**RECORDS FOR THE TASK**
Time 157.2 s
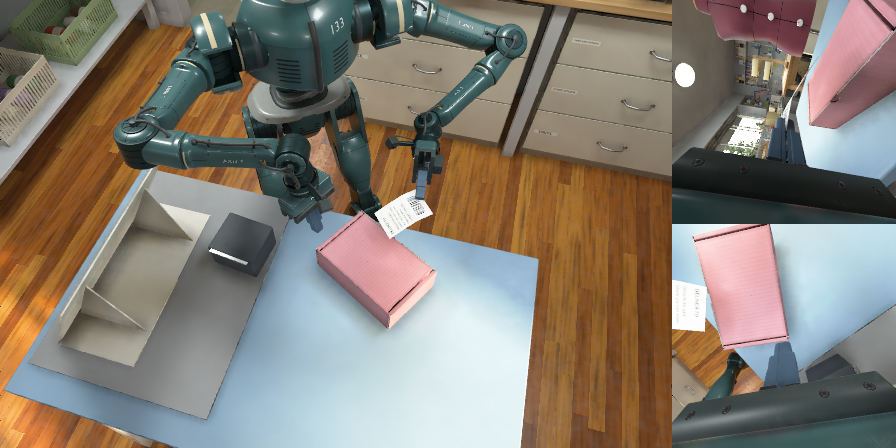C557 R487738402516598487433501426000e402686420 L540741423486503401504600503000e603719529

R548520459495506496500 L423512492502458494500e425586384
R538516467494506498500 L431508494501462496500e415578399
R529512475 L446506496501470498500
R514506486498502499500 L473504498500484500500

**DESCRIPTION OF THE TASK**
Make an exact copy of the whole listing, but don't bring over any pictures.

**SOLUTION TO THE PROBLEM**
Time 157.2 s
C557 R487738402516598487433501426000e402686420 L540741423486503401504600503000e603719529

R548520459495506496500 L423512492502458494500e425586384
R538516467494506498500 L431508494501462496500e415578399
R529512475 L446506496501470498500
R514506486498502499500 L473504498500484500500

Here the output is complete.